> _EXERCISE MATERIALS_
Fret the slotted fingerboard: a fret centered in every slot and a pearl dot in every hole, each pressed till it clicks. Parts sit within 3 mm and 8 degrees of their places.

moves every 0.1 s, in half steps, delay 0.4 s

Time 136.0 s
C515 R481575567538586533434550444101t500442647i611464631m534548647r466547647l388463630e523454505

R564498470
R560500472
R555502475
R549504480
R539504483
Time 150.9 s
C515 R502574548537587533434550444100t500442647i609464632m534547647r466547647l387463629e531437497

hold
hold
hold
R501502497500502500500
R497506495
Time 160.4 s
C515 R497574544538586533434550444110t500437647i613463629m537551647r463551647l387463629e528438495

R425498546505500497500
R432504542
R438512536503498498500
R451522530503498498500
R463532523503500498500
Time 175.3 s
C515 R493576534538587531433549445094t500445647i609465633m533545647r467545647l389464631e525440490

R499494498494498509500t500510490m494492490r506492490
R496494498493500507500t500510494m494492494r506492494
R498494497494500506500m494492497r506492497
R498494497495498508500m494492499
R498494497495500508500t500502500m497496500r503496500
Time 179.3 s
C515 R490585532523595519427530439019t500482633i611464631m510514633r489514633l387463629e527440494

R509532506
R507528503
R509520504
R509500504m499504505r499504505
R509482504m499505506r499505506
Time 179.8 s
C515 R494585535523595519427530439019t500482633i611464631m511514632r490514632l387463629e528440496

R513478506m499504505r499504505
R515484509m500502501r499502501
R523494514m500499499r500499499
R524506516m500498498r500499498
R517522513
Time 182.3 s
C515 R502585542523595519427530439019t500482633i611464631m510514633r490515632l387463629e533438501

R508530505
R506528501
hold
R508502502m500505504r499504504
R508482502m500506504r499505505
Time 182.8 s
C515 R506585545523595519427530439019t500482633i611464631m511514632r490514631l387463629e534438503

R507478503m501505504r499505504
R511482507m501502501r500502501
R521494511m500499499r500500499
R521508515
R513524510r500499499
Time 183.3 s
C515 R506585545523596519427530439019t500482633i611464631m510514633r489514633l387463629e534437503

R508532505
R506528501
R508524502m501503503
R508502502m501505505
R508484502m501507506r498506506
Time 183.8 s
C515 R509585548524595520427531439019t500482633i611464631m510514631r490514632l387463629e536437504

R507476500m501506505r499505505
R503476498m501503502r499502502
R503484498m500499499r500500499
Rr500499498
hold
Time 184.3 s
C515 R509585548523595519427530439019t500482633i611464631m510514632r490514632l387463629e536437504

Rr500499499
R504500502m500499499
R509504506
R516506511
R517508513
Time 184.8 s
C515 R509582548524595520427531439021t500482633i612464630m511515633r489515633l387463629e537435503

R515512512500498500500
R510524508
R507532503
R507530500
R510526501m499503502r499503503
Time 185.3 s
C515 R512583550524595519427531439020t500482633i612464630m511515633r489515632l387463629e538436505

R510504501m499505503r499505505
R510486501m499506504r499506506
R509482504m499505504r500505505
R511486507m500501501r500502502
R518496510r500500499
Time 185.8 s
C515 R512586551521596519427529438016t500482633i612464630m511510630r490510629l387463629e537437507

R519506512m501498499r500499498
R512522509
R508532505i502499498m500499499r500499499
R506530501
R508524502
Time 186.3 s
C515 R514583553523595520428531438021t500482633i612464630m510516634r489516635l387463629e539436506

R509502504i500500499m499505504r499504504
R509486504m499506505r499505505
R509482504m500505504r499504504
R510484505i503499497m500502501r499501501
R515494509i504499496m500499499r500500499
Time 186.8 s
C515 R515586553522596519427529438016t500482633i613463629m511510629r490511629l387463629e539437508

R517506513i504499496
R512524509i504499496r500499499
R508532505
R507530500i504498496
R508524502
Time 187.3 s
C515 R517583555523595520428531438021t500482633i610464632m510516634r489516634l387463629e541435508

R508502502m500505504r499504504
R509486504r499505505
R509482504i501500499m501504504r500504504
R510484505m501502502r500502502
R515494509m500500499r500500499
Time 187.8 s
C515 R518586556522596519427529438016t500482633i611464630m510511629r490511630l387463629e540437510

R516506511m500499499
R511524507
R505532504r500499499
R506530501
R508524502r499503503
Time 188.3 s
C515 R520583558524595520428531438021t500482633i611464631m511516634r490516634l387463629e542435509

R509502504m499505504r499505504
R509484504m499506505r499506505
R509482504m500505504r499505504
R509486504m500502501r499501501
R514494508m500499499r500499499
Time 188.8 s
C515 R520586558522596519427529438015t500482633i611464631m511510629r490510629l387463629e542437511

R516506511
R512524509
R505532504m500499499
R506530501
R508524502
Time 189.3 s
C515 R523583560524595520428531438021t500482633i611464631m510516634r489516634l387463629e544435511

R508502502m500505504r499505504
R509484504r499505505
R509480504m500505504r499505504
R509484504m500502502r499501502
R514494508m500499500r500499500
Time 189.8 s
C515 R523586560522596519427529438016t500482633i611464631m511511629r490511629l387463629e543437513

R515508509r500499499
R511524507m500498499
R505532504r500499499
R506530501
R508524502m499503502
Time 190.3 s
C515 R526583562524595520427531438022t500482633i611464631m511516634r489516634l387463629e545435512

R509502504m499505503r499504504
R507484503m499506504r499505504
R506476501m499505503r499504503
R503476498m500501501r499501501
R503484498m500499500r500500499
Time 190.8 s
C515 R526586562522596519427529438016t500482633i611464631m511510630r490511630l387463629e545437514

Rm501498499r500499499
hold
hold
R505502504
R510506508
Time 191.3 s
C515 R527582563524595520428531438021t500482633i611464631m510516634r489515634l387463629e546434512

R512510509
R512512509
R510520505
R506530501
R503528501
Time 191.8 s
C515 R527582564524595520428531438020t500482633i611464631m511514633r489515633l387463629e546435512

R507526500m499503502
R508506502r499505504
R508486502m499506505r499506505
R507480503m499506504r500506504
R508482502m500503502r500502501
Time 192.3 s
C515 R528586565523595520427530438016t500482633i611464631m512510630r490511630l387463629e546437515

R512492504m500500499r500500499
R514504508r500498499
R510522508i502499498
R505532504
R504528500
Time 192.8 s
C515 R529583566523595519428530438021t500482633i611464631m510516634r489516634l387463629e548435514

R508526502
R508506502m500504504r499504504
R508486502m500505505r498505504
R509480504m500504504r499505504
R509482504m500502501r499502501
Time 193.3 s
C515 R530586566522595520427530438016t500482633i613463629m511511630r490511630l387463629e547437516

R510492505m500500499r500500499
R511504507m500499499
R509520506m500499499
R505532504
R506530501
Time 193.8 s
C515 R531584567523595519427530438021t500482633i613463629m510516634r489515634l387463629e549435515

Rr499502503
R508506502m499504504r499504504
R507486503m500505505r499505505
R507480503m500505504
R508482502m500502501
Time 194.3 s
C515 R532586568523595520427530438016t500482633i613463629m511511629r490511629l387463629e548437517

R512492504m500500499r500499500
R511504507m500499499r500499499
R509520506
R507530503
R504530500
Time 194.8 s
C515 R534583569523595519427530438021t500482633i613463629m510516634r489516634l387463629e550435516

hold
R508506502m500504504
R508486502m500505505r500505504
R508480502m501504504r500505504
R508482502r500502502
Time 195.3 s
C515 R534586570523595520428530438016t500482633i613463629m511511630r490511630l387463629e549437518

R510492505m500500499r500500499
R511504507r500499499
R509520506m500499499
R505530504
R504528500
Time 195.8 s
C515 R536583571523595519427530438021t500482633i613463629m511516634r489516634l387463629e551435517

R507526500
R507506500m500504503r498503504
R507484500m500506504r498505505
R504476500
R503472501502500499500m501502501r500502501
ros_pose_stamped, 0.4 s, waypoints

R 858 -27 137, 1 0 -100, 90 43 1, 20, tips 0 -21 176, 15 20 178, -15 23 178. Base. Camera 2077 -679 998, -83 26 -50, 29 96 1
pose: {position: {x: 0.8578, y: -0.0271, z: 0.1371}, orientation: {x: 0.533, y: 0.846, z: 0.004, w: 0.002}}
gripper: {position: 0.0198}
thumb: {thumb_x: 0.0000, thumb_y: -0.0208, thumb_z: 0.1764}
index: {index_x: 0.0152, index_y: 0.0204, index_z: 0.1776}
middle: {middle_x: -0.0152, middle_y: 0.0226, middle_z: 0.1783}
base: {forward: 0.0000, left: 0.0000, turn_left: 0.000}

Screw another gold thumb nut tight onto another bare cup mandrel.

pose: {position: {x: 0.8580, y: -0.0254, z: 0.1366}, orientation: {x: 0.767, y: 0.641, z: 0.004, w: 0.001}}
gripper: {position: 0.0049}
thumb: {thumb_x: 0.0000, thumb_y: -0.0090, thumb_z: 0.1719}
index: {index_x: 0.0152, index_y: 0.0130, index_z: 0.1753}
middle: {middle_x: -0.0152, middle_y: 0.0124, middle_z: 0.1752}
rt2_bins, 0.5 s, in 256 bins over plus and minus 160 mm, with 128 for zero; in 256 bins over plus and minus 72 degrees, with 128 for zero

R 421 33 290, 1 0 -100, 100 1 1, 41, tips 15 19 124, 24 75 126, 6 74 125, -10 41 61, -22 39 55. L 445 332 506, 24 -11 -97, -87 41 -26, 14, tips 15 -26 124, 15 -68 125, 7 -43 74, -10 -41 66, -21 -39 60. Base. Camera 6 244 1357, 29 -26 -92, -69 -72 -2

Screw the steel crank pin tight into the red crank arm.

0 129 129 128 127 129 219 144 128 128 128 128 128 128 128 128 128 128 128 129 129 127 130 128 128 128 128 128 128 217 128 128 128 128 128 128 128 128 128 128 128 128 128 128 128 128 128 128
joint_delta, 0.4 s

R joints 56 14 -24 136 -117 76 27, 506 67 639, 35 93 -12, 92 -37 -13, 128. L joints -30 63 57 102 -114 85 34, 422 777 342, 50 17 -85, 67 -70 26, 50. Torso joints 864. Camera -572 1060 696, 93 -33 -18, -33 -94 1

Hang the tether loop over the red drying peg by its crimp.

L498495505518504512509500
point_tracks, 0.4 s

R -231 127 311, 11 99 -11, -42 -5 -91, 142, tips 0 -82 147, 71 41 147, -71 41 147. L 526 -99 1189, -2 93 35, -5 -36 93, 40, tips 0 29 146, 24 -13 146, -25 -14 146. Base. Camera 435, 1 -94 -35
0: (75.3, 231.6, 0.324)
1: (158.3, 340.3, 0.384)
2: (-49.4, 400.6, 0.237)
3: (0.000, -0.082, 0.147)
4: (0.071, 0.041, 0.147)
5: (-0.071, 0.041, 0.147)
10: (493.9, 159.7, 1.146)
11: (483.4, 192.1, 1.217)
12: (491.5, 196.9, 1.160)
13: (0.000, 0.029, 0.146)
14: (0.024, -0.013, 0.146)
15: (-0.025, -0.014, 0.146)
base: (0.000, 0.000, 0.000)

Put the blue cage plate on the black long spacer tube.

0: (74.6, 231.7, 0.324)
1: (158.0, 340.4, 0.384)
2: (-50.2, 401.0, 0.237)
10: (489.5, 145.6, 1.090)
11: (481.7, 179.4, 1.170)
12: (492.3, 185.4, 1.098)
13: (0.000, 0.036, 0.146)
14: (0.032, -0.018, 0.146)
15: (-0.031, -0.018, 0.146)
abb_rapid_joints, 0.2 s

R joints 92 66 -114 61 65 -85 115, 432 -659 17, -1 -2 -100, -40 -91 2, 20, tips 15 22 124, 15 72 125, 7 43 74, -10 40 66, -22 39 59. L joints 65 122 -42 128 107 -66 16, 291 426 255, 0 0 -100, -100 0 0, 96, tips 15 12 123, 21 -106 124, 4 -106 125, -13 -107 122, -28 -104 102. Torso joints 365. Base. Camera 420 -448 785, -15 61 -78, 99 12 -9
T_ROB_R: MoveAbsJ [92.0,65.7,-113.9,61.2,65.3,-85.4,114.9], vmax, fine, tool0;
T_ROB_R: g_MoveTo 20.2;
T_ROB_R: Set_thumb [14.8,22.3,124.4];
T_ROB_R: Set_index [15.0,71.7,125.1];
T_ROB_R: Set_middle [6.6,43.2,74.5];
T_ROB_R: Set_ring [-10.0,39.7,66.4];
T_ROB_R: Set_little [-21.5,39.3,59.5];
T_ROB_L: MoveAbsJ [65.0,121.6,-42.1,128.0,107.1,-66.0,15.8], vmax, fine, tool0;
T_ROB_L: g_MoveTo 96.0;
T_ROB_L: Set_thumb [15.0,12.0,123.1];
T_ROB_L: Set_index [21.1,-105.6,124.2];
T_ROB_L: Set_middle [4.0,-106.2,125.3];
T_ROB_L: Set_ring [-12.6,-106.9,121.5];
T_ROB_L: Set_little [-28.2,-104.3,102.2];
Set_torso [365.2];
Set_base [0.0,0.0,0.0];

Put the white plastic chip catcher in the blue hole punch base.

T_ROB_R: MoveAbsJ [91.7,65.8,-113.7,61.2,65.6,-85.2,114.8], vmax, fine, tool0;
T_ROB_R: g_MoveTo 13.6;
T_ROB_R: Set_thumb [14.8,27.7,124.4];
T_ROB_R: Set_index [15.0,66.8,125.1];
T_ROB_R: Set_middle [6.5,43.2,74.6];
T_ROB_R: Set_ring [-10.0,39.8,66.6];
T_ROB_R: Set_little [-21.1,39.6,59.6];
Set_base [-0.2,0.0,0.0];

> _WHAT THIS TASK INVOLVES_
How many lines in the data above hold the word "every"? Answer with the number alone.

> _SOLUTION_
2